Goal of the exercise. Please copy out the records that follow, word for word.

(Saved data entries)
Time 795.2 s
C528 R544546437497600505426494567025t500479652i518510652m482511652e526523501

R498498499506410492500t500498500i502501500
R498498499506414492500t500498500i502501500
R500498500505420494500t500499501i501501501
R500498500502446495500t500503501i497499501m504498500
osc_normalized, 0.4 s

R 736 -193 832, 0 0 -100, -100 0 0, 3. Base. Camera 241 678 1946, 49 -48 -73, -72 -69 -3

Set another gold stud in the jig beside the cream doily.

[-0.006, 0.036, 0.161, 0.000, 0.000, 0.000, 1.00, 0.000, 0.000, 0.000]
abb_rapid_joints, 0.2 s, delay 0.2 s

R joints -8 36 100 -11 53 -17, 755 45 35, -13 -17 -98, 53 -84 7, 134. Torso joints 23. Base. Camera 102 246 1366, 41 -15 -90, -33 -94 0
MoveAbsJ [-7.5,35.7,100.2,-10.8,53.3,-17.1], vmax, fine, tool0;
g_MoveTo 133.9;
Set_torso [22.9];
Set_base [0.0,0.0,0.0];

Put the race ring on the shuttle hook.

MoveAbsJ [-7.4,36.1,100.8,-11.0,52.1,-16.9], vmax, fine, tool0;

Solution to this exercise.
Time 795.2 s
C528 R544546437497600505426494567025t500479652i518510652m482511652e526523501

R498498499506410492500t500498500i502501500
R498498499506414492500t500498500i502501500
R500498500505420494500t500499501i501501501
R500498500502446495500t500503501i497499501m504498500
osc_normalized, 0.4 s

R 736 -193 832, 0 0 -100, -100 0 0, 3. Base. Camera 241 678 1946, 49 -48 -73, -72 -69 -3

Set another gold stud in the jig beside the cream doily.

[-0.006, 0.036, 0.161, 0.000, 0.000, 0.000, 1.00, 0.000, 0.000, 0.000]
abb_rapid_joints, 0.2 s, delay 0.2 s

R joints -8 36 100 -11 53 -17, 755 45 35, -13 -17 -98, 53 -84 7, 134. Torso joints 23. Base. Camera 102 246 1366, 41 -15 -90, -33 -94 0
MoveAbsJ [-7.5,35.7,100.2,-10.8,53.3,-17.1], vmax, fine, tool0;
g_MoveTo 133.9;
Set_torso [22.9];
Set_base [0.0,0.0,0.0];

Put the race ring on the shuttle hook.

MoveAbsJ [-7.4,36.1,100.8,-11.0,52.1,-16.9], vmax, fine, tool0;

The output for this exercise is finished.